2021-04-26 04:03:34: pid 12: DETAIL:  waiting for the reply...
2021-04-26 04:03:34: pid 68: LOG:  degenerate backend request for 1
node(s) from pid [68], will be handled by watchdog

This makes me think the sequence of events involves other pgpool nodes:
* The instruction to detach primary node 0 is performed on node 0 and
forwarded to node 1.
* pgpool node 1 starts the failover, promoting backend node 1
* pgpool node 2 wrongfully detects a false primary and requests to
detach backend node 1
* pgpool node 1 accepts this request and starts to detach node 1,
while it is in the middle of instructing node 0 and 2 to follow this
node as primary

> > Another thing is that the I'm not sure if the change to
> > verify_backend_node_status will not cause any other unwanted effects.
> > This requires a bit more explanation on why we enabled
> > detach_false_primary in the first place. We were seeing some failures
> > in our tests in the following scenario:
> > * We start with a healthy, 3 node cluster, node 0 is both primary
> > database and pgpool leader
> > * We terminate node 2 and completely wipe its database directory
> > * Node 2 is restarted and will initialize a new, empty database
> > * Node 2 rejoins the cluster
> > * Pgpool now detects it has 2 primaries  (node 0 and 2) and 1 (node 1)
> > standby, but without detach_false_primary, it doesn't act on its own
> > * find_primary_node gets the following status information: primary,
> > standby, primary and will return the highest backend number, which is
> > 2 in this case. This conflicts with the actual state of the system, as
> > node 0 was the real primary.
> > In our case, this was causing issues in our application. I'm not
> > familiar enough with the internals of pgpool itself, but I can image
> > this might cause issues in some situations. IMHO pgpool should not
> > 'change its mind' on which node is the primary in the middle of a
> > failover, as that is probably going to cause a lot of issues. It could
> > well be that the outcome of find_primary_node does not really matter
> > at this point, but that's hard for me to judge.
>
> I see your point. Actually I was able to reproduce what you said.
>
> # 1. create 3 node streaming replication cluster
> # primary, standby, standby
> pgpool_setup -n 3
>
> # 2. detach node 2
> pcp_detach_node 2
>
> # 2. make node 2 primary
> pg_ctl -D data2 promote
>
> # 3. attach node 2
> pcp_attach_node 2
>
> At this point, the cluster is: standby, standby, primary, as you said.

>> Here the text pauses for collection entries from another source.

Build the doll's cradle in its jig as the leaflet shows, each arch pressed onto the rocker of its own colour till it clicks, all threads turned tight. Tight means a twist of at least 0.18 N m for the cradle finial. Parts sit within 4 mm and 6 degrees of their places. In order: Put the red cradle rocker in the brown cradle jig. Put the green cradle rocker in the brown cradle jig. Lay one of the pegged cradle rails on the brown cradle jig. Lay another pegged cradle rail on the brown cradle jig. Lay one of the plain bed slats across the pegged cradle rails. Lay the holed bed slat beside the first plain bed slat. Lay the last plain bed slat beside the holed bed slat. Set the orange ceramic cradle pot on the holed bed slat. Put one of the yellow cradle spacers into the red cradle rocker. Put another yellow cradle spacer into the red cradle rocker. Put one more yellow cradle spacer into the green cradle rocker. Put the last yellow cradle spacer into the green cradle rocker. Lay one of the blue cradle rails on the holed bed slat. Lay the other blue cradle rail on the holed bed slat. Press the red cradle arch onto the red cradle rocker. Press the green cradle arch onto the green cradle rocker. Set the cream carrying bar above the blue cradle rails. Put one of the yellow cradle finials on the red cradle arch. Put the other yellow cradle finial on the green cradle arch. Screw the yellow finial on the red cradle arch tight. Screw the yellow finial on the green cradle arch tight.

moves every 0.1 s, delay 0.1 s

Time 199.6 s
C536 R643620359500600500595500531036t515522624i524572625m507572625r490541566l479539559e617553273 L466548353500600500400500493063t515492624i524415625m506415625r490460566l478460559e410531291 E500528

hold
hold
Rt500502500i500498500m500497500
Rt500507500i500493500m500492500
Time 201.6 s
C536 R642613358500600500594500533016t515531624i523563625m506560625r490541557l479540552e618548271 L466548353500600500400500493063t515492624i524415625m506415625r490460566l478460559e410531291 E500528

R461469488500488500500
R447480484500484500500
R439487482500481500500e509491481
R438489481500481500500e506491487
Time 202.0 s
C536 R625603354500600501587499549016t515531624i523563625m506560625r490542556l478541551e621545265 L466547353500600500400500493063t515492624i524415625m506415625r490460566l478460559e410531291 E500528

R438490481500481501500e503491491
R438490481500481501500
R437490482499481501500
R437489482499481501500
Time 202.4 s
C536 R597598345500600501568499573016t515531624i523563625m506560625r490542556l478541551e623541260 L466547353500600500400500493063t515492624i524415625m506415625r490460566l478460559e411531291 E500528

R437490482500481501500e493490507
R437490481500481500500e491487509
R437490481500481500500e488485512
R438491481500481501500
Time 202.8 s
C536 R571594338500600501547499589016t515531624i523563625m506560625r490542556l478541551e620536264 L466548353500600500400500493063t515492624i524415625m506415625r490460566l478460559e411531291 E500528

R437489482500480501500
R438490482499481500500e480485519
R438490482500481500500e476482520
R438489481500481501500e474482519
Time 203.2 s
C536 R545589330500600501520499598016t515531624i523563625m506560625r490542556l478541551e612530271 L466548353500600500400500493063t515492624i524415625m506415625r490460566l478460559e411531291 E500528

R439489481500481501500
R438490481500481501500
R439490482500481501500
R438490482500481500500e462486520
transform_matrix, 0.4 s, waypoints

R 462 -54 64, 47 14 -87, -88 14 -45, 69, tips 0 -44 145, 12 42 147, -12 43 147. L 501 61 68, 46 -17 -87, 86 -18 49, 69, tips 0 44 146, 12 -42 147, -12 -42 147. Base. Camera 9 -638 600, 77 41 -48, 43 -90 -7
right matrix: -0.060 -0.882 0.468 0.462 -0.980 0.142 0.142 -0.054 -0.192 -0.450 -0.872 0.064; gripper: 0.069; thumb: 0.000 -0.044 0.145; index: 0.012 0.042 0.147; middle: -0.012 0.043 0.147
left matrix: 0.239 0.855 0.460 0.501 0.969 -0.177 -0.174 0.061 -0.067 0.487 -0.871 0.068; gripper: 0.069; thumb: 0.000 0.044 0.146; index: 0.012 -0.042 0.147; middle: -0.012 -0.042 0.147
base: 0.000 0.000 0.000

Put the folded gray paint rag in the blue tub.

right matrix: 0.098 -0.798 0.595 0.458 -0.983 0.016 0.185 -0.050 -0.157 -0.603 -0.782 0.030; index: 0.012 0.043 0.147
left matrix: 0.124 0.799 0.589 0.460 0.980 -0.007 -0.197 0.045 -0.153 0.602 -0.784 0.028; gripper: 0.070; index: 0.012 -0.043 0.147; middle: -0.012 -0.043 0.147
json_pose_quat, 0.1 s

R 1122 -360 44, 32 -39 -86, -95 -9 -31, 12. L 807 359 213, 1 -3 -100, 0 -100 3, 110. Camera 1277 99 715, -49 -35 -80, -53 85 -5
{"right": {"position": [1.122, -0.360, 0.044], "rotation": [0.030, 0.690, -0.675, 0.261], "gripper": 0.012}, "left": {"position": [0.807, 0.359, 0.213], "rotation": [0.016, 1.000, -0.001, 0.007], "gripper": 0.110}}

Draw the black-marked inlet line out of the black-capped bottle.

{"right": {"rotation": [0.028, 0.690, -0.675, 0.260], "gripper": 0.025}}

You mean 'primary, standby, primary' here, right?

> In this case find_primary_node really ought to choose node 0 as the
> real primary because node 1 is connected standby to node 0, but node
> does not have any connected standby. I will fix this.

Great, I think the logic to determine the (most likely) primary should
be the same whether detach_false_primary is enabled or not. The switch
should only enable/disable the detaching part.

> In the mean time I am not really sure Pgpool-II should not 'change its
> mind' on which node is the primary in the middle of a
> failover. Because the former primary is not always necessarily a
> correct primary. For example, if we start with #3 above and
> detach/attach node 0, probably we want node 0 be new primary.
>
> Probably new rule would be:
>
> Pgpool-II should not 'change its mind' on which node is the primary in
> the middle of a failover if there's no reliable way to judge which is
> the correct primary (for example, there are multiple primaries but no
> standby).
>
> What do you think?

What I meant is that the most likely primary should be decided at one
point, and pgpool should stick with that until it at least completed
the steps it decided to take. In the past few weeks, I've observed
several instances where pgpool 'changing its mind' while it was still
executing failover or follow primary commands. This resulted in
strange commands, like: make node 1 follow node 1 as it's primary, but
also things like make node 2 do a pg_basebackup from node 1 while node
1 was in the middle of a pg_basebackup from node 0. Many of these
failures are less likely to occur in the real, but do surface in our
tests, because these tests have very short pauses between actions. So,
if you decide node x will be the new primary, at least stick to that
conclusion until you are done executing all steps necessary for a
complete failover to node x, including the follow primary commands.

Best regards,
Emond